The one-year clinical follow-up data of VenusA-Plus released in July 2021 showed that compared with the previous 30-day clinical data, there was only one more all-cause death case, and no cardiac death case. In addition, patients with either tricuspid aortic valve or bicuspid aortic valve did not experience aortic regurgitation or experienced trace regurgitation one year after the operation, which accentuated the safety and efficacy of the product.

The interim results also showed that due to continuous improvement in operational efficiency, the company's proportion of selling and distribution expenses to sales decreased from 46.2% to 41.4%, and the proportion of administrative expenses recorded a sharp fall from 38.3% to 18.7%. R&D costs maintained a steady upward trend and reached RMB104 million with a year-on-year increase of 54.3%. Venus Medtech’s profit from commercial activities in China turned positive for the first time after deducting investment in overseas subsidiaries and R&D, amounting to about RMB25 million.

As of the end of June 2011, Venus Medtech has formed a professional academic promotion team comprising over 180 employees, which covered more than 300 hospitals. Systematic marketing training enabled the team to better inform and assist doctors and patients on the clinical use of the products, ensuring strong support and considerate services. In addition, Venus Medtech established exclusive strategic cooperation with FEops, and introduced FEops HEARTguide, its cloud-based platform that combines the advantages of digital twins with cutting-edge AI technology for planning structural heart interventions. The platform was used in more than 1,500 cases in the past 12 months, enjoying wide popularity among doctors by effectively reducing the difficulty of operation.

In terms of R&D layout, in addition to deepening its valve product pipelines, Venus Medtech built four technology platforms to expand its therapeutic portfolio to hypertrophic cardiomyopathy, interventional treatment of hypertension, and even heart failure.
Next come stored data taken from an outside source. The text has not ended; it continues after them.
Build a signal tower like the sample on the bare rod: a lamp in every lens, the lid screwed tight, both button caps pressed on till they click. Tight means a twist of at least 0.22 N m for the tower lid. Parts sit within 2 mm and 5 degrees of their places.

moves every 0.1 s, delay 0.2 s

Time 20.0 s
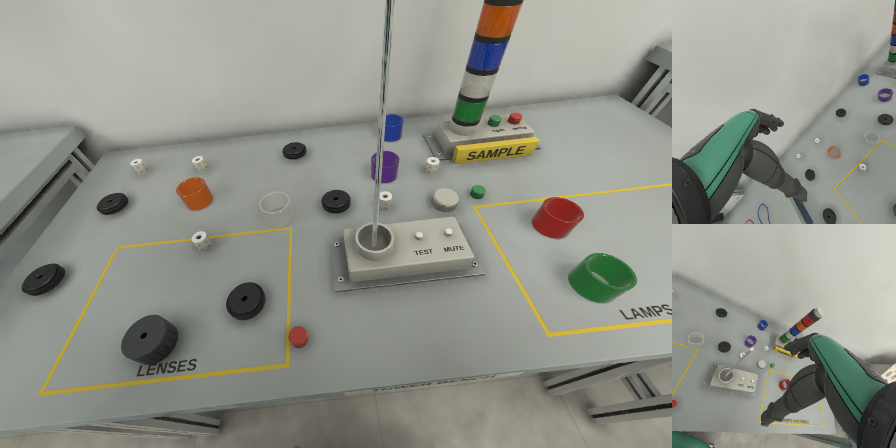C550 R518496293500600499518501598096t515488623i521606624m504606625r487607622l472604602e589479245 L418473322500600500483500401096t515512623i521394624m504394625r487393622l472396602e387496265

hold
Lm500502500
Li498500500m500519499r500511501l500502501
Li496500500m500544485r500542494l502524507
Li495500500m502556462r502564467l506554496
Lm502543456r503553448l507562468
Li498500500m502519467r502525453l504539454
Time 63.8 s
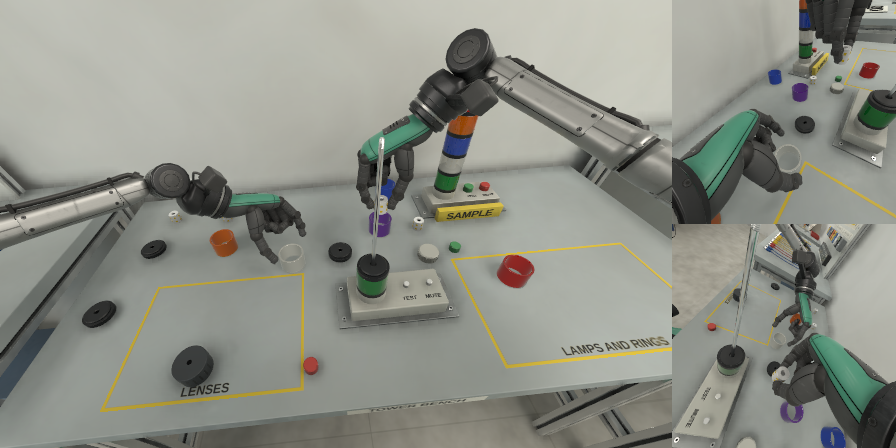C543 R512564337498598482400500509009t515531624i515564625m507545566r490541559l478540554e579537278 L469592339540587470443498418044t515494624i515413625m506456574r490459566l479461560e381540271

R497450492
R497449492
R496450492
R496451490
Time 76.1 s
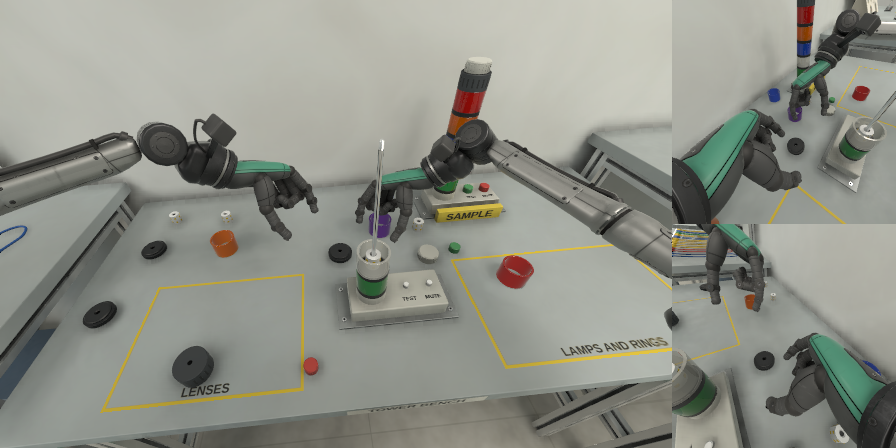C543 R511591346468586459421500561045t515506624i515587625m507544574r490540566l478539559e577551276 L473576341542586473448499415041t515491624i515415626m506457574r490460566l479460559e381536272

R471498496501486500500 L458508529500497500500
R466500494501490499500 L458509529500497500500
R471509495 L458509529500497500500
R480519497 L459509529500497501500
The company is committed to building an integrated solution for structural heart disease.

Dry-tissue aortic valve products based on novel biomaterials will soon be applied in clinical practice, including Venus Vitae, an internationally patented wire-controlled balloon-expandable dry-tissue valve product, Venus PowerX, the world's first 100% retrievable self-expanding product, and surgical dry-tissue valve products. In terms of pulmonic valve, VenusP-Valve, the first self-expanding valve expected to be approved for marketing in China and Europe, passed on-site EU inspection after obtaining special use authorization in the UK in March. R&D breakthroughs on a global scale are gaining steam.
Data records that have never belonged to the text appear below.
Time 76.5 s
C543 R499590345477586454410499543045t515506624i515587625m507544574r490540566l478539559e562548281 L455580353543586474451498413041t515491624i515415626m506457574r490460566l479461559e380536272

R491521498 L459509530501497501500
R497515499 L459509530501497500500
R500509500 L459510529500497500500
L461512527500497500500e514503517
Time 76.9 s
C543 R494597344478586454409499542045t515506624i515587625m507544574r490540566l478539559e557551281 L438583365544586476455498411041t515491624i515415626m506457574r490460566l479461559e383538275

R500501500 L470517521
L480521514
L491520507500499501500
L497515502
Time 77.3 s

In addition to harnessing independent R&D, the company is making a rapid transition to a comprehensive platform for innovative structural heart devices. In May, Venus Medtech invested in Valgen Holding Corporation to introduce the mitral valve and tricuspid valve repair systems with the most advanced clinical progress to China. In June, the company established a joint venture, Renaly Ltd., with Israeli high-tech company Healium Medical Ltd. to introduce its next-generation innovative renal denervation (RDN) device to treat resistant hypertension from the etiology of heart valve disease. In August, the company announced its intention to acquire Nuocheng Medical, an innovative device company incubated by Dinova Medical, to enter the vast blue ocean market of hypertrophic cardiomyopathy and start asset integration with Dinova Medical.